BERLIN – L’assaut militaire injustifié de la Russie contre l’Ukraine et son instrumentalisation des approvisionnements en gaz ont provoqué une crise énergétique sans précédent pour l’UE et ses 27 États membres. Cette situation a incité les pays européens à prendre des mesures rapides pour diversifier leurs chaînes d’approvisionnement à grande échelle, et dans de nombreux cas, cela a sapé les engagements pris lors d’événements majeurs, tels que les conférences des Nations unies sur le changement climatique (COP), concernant l’utilisation d’énergies fossiles.  

Bien que les membres de l’UE aient déclaré leur ambition de renforcer leur résilience énergétique, notamment par des achats communs de gaz, beaucoup concluent également des accords individuels pour sécuriser leur approvisionnement.

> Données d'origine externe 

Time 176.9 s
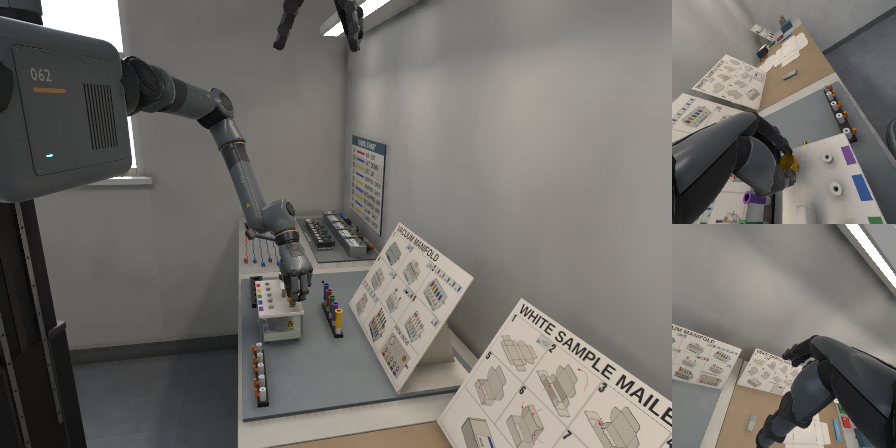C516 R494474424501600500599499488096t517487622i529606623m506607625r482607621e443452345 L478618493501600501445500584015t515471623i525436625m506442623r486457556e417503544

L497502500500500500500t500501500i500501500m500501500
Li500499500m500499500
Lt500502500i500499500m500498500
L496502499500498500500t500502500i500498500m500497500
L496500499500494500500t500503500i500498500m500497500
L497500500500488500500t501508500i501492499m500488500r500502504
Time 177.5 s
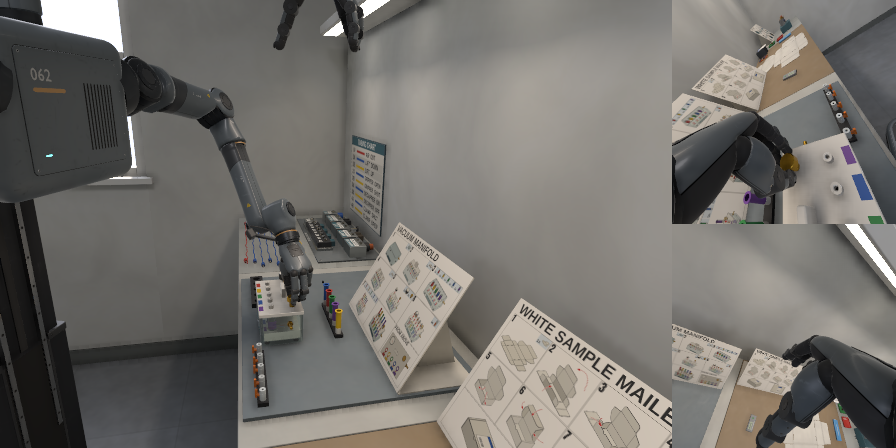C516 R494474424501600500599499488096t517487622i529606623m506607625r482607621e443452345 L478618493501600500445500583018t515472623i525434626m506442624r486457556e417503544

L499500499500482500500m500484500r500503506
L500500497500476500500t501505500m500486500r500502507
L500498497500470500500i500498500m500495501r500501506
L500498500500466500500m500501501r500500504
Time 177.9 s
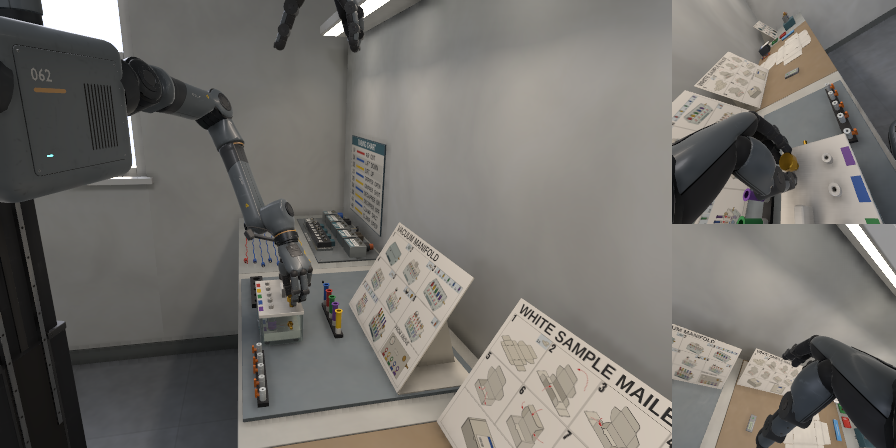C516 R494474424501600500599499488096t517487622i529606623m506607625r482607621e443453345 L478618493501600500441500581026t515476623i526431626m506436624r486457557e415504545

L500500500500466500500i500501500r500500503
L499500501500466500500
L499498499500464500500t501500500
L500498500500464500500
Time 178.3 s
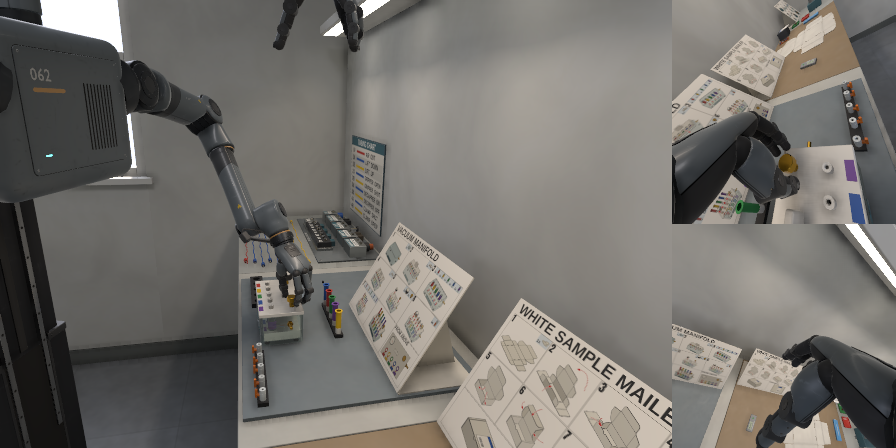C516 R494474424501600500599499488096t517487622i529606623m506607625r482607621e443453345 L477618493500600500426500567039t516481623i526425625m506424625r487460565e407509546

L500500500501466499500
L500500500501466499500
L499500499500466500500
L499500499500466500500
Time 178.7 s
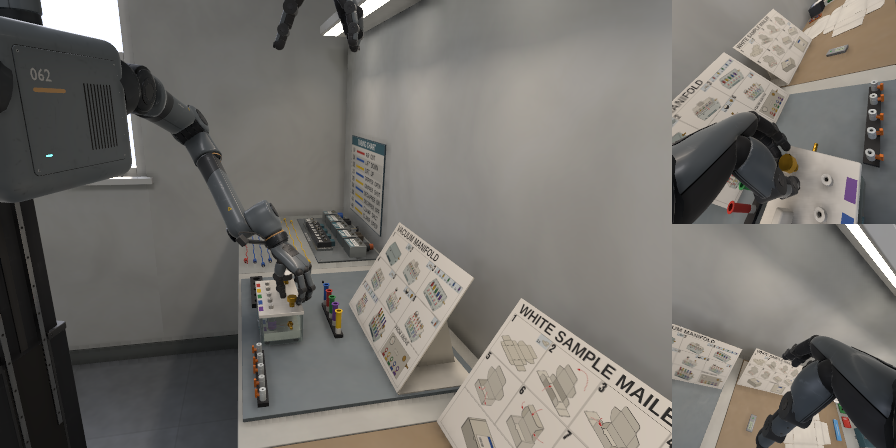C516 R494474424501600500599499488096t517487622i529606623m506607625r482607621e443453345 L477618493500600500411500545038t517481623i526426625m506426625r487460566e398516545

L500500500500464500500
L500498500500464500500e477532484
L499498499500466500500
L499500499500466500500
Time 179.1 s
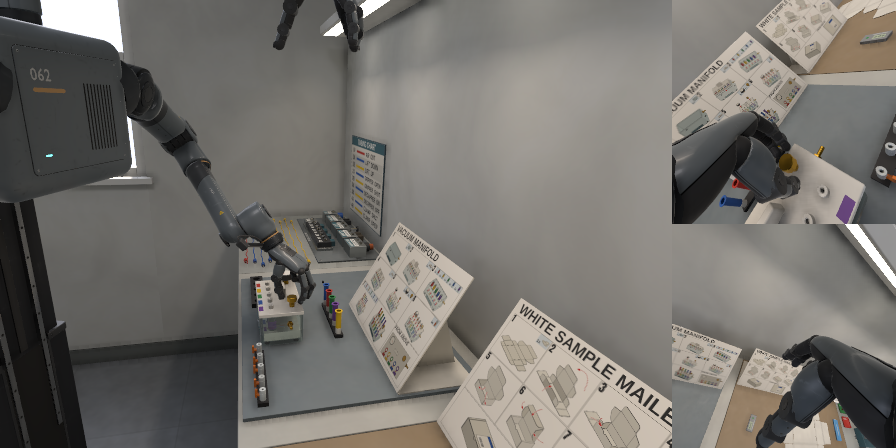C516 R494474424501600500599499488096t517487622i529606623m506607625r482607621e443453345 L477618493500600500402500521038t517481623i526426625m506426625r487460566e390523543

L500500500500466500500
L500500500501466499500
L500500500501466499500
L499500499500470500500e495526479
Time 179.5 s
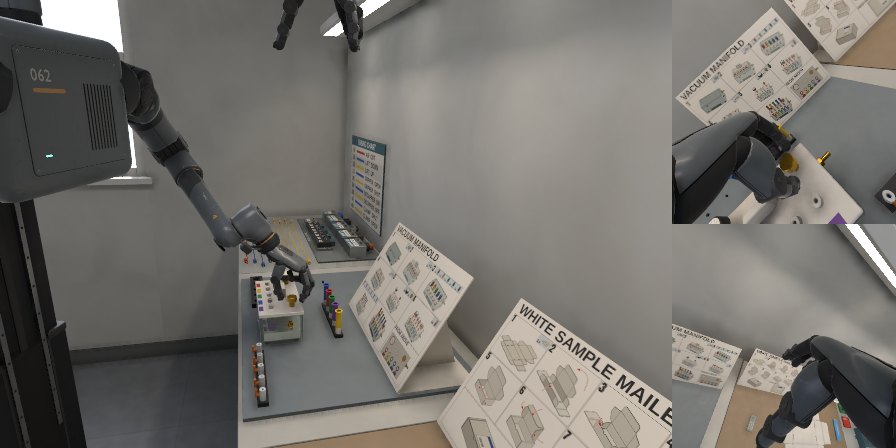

Afin d’aider à avoir une image plus claire de la façon dont les efforts de diversification de chaque pays pourraient façonner la politique énergétique de l’UE à long terme – en particulier l’impact qu’ils pourraient avoir sur les engagements climatiques de l’Union – le principal groupe de réflexion européen en matière de politique étrangère, le Conseil européen pour les relations internationales (ECFR), a lancé aujourd’hui un « Energy Deals Tracker ». Cette ressource centralisée fournit aux décideurs politiques, aux journalistes et au grand public les détails des accords énergétiques individuels et collectifs conclus au sein de l’UE-27 depuis janvier 2022. 

Ce tracker dresse un tableau saisissant des accords énergétiques impliquant l’UE et ses États membres, en s’appuyant sur le travail du réseau de 27 chercheurs de l’ECFR, les données d’Eurostat sur la consommation finale d’énergie en 2020 et les estimations de Bruegel sur les importations de gaz en 2021.  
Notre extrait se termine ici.